A good analogy for this is baking a cake. You can’t get the eggs, flour, and sugar back out of a cake after they have been combined. In a similar way, you can’t run a has function “backward,” and recreate the input from the output.
This feature makes has functions very useful in cryptography, because it means that data can be hidden by applying a has function to it. As a result, hash functions are used extensively in online security — from protecting passwords to detecting data breaches to checking the integrity of a downloaded file.
Hashing in cryptocurrencies
The most common place you’ll encounter hash functions — unless you work in cybersecurity — is in relation to cryptocurrencies.
Cryptocurrencies rely on a type of computer system known as a “blockchain.” All of the transactions made with a particular cryptocurrency — that is, every time someone sells or buys a cryptocurrency “coin” — are stored in a database known as a “ledger.”
What differentiates this ledger from the more traditional type held by bank is that it is distributed. Rather than one central authoritative copy of the ledger, every computer connected to the network holds its own copy.
Because of this, it’s vitally important that every copy of the ledger is identical. If they aren’t, this could open the blockchain to abuse — fraudulent transactions or double-spending of the currency. At the same time, however, it’s important that the transactions made with the currency are anonymous, so no-one can share the actual contents of their copy of the ledger.
Hashing provides a way around this issue. Each user of a cryptocurrency can produce a hash of their copy of the ledger, and these can be compared. If they are the same, then the original contents of their ledger must also be identical.

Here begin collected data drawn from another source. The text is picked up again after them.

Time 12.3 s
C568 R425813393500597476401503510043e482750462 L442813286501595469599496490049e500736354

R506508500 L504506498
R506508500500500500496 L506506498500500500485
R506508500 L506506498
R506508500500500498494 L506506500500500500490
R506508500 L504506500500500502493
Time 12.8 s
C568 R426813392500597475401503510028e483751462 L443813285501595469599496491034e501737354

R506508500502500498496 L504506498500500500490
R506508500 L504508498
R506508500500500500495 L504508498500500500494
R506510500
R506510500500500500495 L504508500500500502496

This allows the integrity of the blockchain to be checked without breaking the anonymity of its participants.
Examples of Hashing
Hashes used for much more than just cryptocurrencies. In fact, they are used very widely in contemporary computer systems.

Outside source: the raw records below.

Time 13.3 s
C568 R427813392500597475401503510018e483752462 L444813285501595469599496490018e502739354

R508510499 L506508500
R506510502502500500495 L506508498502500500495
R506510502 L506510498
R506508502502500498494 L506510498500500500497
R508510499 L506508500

One example of this is keeping passwords secure. When you make a new password for an online account, the password you enter isn’t actually sent to the company you are signing up for the account with. Instead, the password system generates a hash of your password, and sends the hash to the company’s computers for storage.
When you log in again, the system will again generate a hash of the password you enter, which is again sent to the company. Their system will compare this hash with the one generated when you made the password. If they match, then they can be sure that you’ve entered the same password again.

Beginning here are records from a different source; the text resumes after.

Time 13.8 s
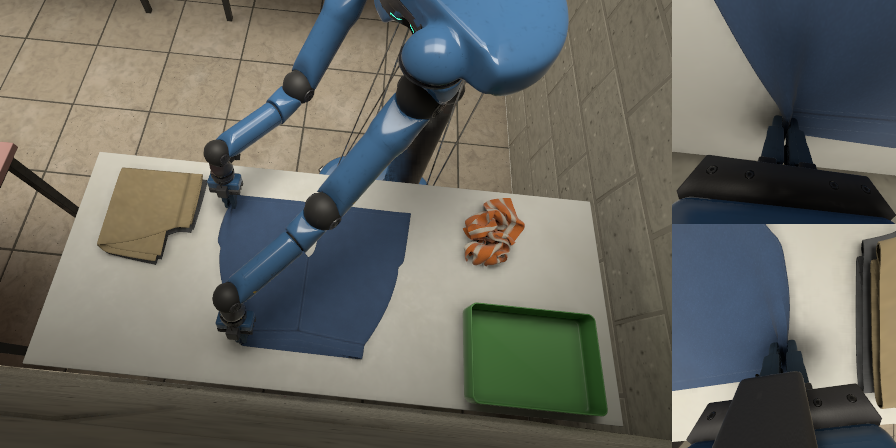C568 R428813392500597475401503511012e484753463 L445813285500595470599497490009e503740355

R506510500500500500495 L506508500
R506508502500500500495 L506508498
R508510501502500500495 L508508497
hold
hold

Without a has function, it would be necessary to send your actual password over the internet, and this represents a security risk. Anyone “listening in” on your connection would be able to see your password. By using a hash function, all they will be able to see is the hash you’ve generated, and it’s impossible to re-create your actual password from this.
Hash function key takeaways
Hash functions are algorithms that take a piece of data — a set of numbers or letters, for example — and convert it into another piece of data known as a “hash.”
This hash has some special properties that make it very useful in cryptography: a hash is always the same size, no matter the size of the original data; the same input will always produce the same output; and it is impossible to recover the original data from the output.
Because of these special features, hash functions are used widely in computer systems, including in cryptocurrencies.